This is a new column I will be writing weekly for CondoVultures.com, a news and information website by Peter Zalewski.  His company is the premier market research company for the South Florida condo market and represents bulk buyers, as well as having a real estate brokerage of the same name, whose agents represent buyers looking for the lowest priced condos.

Broken Condominiums-CondoVultures.com

Excerpt: 

My recommendation for value investors who want maximum profits for minimum input is to engage in the practice of Condominium Termination. 

In several high rise towers, residents have reported the interruption of cable and internet services, rampant squatting, thefts and other misadventures related to non-payment of association dues in the property and lack of proper security.  

Residents of the Mirrasou condominium in Northwest Miami-Dade lost access to the most basic of utilities, drinking water, as reported by the Miami Herald on April 16th, 2009.  According to the report, the association has a delinquent bill of over $124,000. In the end, it took the direct intervention of a city commissioner to get the water flowing to this 304-unit condominium development. 

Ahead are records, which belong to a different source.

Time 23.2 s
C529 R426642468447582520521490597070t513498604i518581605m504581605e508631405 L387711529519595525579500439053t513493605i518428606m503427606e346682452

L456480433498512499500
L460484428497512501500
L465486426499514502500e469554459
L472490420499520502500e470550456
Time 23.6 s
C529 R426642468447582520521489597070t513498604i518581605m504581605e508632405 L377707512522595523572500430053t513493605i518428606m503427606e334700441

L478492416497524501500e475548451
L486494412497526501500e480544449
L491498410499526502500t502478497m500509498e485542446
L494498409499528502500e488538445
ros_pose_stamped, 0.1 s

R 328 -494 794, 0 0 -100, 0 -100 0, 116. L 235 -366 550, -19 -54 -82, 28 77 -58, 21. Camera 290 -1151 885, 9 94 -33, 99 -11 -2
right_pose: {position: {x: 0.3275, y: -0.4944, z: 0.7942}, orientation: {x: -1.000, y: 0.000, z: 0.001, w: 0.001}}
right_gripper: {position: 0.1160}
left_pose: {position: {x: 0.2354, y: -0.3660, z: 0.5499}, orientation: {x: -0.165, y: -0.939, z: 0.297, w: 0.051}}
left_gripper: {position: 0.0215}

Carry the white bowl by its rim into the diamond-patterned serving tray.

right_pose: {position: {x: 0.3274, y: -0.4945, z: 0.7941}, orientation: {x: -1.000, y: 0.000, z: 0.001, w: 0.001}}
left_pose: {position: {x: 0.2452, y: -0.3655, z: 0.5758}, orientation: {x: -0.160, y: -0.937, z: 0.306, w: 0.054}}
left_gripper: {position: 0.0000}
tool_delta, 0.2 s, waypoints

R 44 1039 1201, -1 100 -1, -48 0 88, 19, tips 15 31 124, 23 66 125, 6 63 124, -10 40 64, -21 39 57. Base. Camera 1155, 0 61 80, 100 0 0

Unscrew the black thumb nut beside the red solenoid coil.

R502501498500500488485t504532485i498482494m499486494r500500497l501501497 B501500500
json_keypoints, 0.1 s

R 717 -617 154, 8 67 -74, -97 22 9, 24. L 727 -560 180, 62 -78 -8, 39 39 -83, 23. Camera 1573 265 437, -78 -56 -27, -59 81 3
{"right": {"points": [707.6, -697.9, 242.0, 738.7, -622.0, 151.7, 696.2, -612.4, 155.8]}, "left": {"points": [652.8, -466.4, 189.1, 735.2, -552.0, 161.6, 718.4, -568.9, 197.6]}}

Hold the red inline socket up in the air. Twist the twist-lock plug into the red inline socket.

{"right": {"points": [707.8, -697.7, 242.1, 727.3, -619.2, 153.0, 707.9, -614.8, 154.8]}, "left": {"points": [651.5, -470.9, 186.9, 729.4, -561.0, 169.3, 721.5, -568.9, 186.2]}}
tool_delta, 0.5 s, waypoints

When the water is shut off in a multifamily building, residents have to watch out for hazards such as infection from unsanitary relief, dry traps in sinks and toilets that create stenches, and the possibility of sudden condemnation of premises leading to emergency evacuations of owners and tenants alike.  

During the peak of the great housing boom, dozens if not hundreds of developers hurled themselves into apartment house to condominium conversion projects. These groups operated like miniature private equity hedge funds, buying what were then mispriced commercial real estate assets and converting them for residential use and sale to individual owners. 

The dollars and sense of these projects seemed obvious at the time, with condominium prices crossing $300 per square foot for even the lowliest of dwelling houses. And appetites seemed never ending.

Buyers lined up for the opportunity to buy a corner unit because it had much better value than an interior unit. These speculators, for the most part, have been removed from the scene, banks are taking huge losses – often times as a direct result of ignoring their own rules for occupancy and use in lending – and buildings that sold substantial amounts of units have become “fractured”.